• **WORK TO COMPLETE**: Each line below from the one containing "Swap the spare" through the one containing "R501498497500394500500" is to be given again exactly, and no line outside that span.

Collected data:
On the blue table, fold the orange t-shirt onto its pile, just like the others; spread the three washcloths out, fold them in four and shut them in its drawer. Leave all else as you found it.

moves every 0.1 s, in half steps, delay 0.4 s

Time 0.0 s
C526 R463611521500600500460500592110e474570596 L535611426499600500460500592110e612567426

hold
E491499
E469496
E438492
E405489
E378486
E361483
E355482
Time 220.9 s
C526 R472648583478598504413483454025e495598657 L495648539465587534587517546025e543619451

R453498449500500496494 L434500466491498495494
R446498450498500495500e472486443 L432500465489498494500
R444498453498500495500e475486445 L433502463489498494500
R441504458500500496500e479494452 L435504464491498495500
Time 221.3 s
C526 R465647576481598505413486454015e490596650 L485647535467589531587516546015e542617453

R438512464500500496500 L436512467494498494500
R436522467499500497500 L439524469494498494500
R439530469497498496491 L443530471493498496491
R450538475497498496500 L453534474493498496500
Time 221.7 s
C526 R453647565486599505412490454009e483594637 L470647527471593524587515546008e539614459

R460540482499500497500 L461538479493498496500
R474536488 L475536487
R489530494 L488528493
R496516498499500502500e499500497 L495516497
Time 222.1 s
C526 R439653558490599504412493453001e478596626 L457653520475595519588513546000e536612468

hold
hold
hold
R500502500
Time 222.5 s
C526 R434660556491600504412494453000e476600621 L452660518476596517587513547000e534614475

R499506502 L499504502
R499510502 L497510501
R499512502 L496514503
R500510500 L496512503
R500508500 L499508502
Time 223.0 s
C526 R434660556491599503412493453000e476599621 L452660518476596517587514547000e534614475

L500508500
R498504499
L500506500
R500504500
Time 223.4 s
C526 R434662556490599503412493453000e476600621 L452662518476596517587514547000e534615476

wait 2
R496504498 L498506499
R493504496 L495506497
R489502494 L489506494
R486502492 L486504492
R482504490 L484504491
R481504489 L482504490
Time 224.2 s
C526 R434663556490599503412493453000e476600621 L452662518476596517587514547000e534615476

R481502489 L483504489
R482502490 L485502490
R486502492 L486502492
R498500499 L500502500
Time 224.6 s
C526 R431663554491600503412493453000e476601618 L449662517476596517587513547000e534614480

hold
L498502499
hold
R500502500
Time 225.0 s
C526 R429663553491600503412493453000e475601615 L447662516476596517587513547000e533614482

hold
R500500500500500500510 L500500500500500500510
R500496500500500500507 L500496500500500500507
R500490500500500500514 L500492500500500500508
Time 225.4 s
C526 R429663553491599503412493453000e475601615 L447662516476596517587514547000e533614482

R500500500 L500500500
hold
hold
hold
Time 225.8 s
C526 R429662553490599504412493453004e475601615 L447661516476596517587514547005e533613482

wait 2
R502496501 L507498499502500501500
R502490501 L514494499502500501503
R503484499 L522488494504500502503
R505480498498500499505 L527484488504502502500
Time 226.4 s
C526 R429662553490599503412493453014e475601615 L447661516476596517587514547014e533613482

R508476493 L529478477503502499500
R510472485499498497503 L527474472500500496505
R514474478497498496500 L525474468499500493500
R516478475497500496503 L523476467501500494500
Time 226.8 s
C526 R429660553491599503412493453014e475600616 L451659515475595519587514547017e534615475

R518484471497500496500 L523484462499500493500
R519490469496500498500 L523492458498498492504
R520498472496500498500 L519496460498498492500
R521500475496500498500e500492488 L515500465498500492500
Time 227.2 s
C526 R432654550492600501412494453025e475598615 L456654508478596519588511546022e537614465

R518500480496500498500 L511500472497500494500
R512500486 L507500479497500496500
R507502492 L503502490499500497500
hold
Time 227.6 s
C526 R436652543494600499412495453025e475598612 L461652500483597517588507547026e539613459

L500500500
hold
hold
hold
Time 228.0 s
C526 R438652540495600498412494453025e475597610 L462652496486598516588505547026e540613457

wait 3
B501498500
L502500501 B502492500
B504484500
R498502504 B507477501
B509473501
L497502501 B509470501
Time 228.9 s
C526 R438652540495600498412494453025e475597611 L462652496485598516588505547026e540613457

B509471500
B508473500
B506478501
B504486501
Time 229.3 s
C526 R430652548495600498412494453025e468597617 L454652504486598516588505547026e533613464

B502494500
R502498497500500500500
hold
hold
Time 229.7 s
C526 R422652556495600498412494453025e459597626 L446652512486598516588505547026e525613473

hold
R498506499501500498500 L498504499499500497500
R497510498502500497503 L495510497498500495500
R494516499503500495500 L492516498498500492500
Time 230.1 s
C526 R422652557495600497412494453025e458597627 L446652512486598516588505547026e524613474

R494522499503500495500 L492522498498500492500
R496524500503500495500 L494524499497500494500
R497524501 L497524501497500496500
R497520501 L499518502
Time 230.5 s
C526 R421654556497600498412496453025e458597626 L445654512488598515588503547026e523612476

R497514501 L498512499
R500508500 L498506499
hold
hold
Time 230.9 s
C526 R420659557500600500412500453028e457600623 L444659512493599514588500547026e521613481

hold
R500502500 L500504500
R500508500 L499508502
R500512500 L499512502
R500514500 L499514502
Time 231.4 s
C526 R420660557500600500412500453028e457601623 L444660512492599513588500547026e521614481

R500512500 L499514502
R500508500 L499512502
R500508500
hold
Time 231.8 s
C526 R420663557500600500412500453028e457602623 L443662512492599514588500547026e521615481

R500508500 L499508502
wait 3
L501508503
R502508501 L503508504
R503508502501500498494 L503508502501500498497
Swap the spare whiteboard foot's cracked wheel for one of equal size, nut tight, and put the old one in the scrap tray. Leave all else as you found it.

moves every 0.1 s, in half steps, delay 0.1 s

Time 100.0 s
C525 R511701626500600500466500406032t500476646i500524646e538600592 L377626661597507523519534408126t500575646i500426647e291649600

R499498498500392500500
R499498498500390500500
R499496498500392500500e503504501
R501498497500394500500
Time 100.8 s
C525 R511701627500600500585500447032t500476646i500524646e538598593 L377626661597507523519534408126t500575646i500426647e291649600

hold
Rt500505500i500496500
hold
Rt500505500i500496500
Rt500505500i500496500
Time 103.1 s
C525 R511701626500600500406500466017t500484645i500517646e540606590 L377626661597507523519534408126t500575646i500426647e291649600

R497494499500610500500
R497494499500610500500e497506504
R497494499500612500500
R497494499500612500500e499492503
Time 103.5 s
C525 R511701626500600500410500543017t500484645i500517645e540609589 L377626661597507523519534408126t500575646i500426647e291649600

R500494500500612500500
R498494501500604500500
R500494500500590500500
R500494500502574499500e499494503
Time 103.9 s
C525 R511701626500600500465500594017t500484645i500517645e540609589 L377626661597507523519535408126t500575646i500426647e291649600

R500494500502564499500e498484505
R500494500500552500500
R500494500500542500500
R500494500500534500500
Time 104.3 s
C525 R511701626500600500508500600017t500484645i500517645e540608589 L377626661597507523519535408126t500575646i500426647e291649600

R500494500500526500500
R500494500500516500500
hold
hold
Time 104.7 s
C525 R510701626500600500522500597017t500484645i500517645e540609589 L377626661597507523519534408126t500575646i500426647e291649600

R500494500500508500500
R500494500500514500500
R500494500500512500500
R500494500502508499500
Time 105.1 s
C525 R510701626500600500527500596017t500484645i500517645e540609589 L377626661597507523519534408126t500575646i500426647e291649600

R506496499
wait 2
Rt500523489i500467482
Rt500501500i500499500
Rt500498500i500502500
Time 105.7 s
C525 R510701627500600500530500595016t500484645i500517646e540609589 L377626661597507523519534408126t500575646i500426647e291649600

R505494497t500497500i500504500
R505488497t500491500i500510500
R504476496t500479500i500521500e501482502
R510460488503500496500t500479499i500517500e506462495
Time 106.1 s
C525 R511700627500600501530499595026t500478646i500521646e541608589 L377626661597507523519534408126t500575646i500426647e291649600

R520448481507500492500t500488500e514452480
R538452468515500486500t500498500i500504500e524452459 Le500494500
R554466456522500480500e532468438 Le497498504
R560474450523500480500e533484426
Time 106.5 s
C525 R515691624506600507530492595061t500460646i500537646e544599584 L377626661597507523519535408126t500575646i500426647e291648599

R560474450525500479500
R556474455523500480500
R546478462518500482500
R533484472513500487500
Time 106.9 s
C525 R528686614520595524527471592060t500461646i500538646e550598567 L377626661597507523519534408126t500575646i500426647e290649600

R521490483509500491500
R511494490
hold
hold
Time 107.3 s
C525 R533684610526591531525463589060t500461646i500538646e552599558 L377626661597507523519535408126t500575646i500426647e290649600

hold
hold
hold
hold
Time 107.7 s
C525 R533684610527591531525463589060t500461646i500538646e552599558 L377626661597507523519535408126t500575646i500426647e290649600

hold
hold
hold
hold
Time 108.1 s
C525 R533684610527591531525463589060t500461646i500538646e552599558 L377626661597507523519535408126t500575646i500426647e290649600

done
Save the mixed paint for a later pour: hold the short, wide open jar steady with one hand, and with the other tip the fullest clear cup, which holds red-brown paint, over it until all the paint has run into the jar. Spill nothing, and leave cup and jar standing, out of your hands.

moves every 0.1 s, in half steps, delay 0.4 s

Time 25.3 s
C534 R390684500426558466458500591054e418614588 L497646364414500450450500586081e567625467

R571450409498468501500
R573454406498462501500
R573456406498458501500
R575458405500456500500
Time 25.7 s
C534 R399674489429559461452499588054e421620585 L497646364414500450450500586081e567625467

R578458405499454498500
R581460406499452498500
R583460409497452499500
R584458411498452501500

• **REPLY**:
Swap the spare whiteboard foot's cracked wheel for one of equal size, nut tight, and put the old one in the scrap tray. Leave all else as you found it.

moves every 0.1 s, in half steps, delay 0.1 s

Time 100.0 s
C525 R511701626500600500466500406032t500476646i500524646e538600592 L377626661597507523519534408126t500575646i500426647e291649600

R499498498500392500500
R499498498500390500500
R499496498500392500500e503504501
R501498497500394500500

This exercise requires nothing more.